Eighty-three percent of consumers have purchased through affiliate links. Influencer channels already drive up to $46 billion in regional ecommerce. Trust is declining across every creator tier even as volume grows.
That combination means the brands still running influencer marketing as a brand awareness investment are funding infrastructure that the market has already moved past.
Creator affiliates, closed-loop attribution, and performance-based compensation are how ecommerce operates in this region now. The programs built around those mechanics are compounding.
The question for 2026 is whether your program is built to operate like a commerce channel or is it still optimized for reach?
Frequently asked questions
Influencer marketing in Southeast Asia connects brands with creators who have built trust with specific audiences. This activity drives $38 to $46 billion in regional ecommerce sales because consumers increasingly discover and purchase products through creator recommendations.
Influencer-led sales are concentrated on TikTok Shop, Shopee, and Lazada, where marketplace commission rates range from 4–13% and affiliate attribution is built in.
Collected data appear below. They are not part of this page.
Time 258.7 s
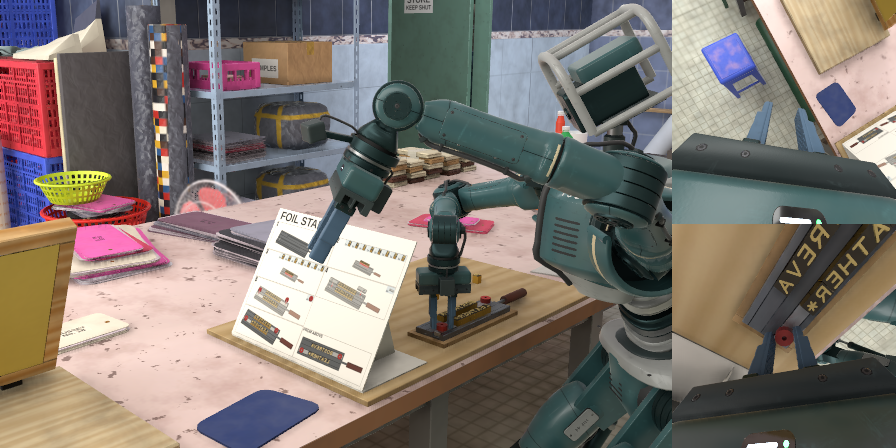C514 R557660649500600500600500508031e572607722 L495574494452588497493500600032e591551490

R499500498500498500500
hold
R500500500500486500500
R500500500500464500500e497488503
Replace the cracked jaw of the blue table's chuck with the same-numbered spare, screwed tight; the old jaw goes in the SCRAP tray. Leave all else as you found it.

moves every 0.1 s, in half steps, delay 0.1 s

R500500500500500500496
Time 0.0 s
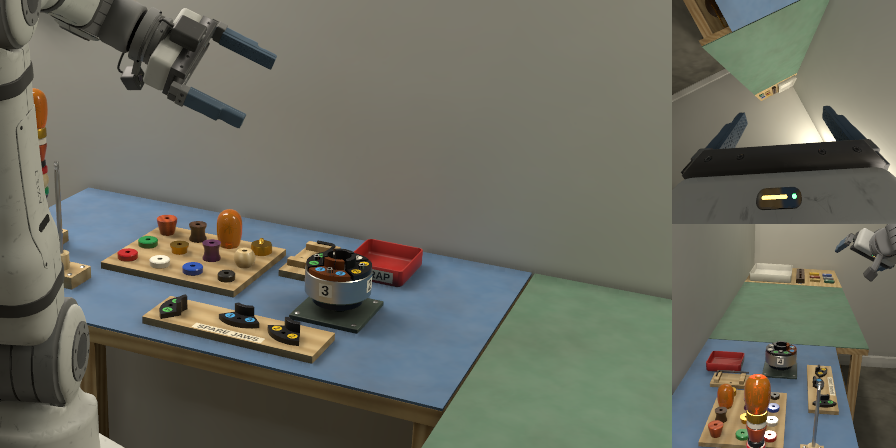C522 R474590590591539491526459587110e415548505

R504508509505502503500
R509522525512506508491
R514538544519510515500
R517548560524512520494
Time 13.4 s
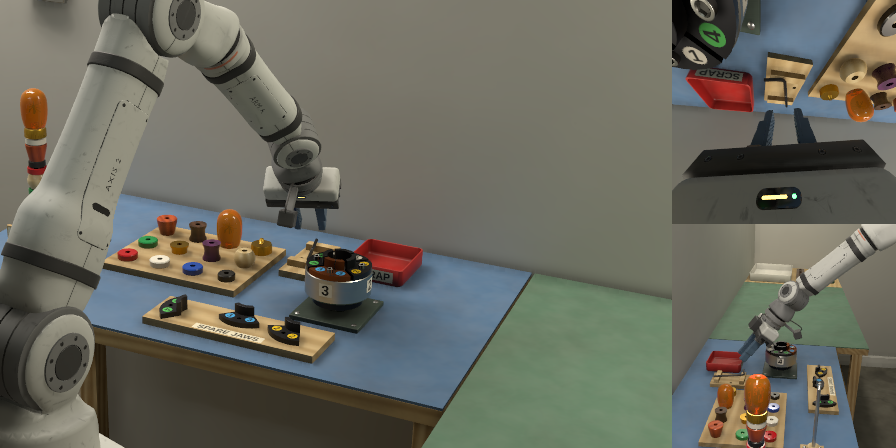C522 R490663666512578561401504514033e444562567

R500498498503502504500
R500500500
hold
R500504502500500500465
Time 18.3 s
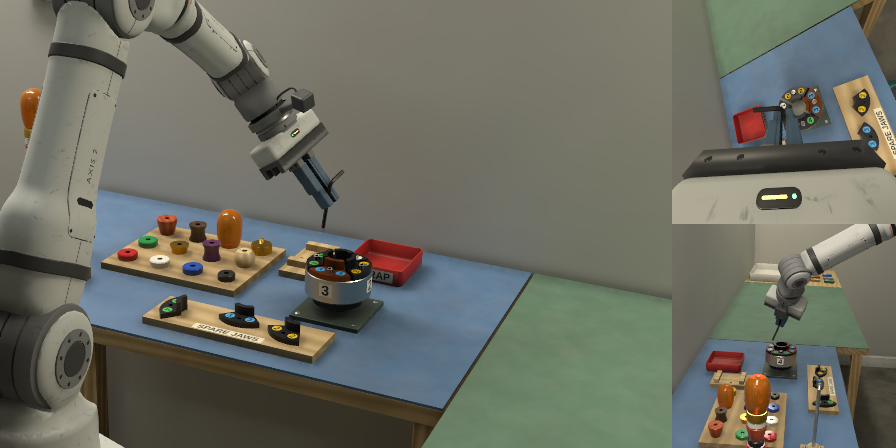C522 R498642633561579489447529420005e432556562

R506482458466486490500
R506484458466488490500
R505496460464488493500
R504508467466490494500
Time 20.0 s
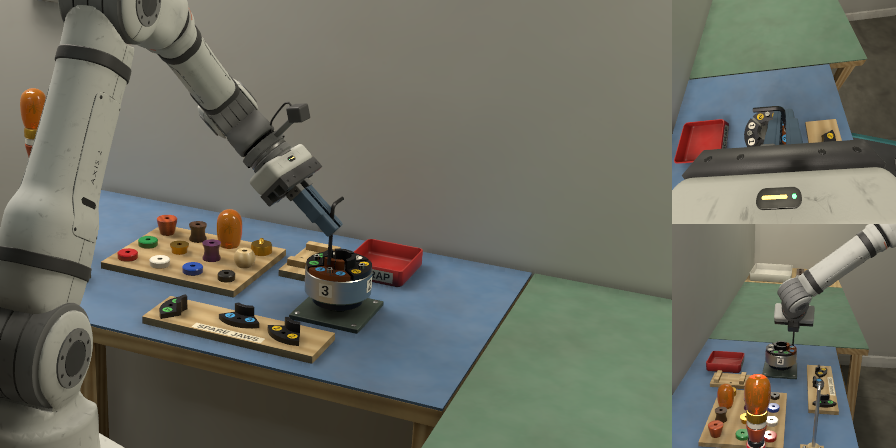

Influencer marketing already contributes 20–24% of total ecommerce sales in the region, largely through these closed-loop platforms. Broader social platforms like YouTube and Facebook drive discovery, but commerce infrastructure lives on marketplaces.
KOLs Key Opinion Leaders (KOLs) are traditional influencers focused on brand building, storytelling, and audience engagement. Key Opinion Sellers (KOS) are performance-first creators who drive immediate sales through livestreams and shoppable content. KOLs build credibility. KOS drive conversions. In Thailand, 9 of the top 10 TikTok creators by revenue are KOS.
Marketplace platforms offer 4-13% commission rates depending on category. Beauty typically pays highest at 10-13%. Fashion averages 8-10%. Electronics sits at 4-9%. Brand.com programs usually offer 1-12%.
Only 18% of consumers rate sponsored posts without product links as effective. Product links shared by creators (31%) and platform-run promotions (30%) perform significantly better. If conversion is your goal, include a clickable path to purchase.
83% of consumers surveyed have purchased through affiliate links. Penetration is highest in Indonesia and Vietnam (90% each), followed by Malaysia (86%), Thailand (83%), Philippines (80%), and Singapore (69%).
By 2027, up to 50% of digital content may be AI-generated. This could lead to creator licensing, platform-based avatar tools, and growing demand for “human-certified” content labels. Most brands remain cautious, but the technology is advancing quickly.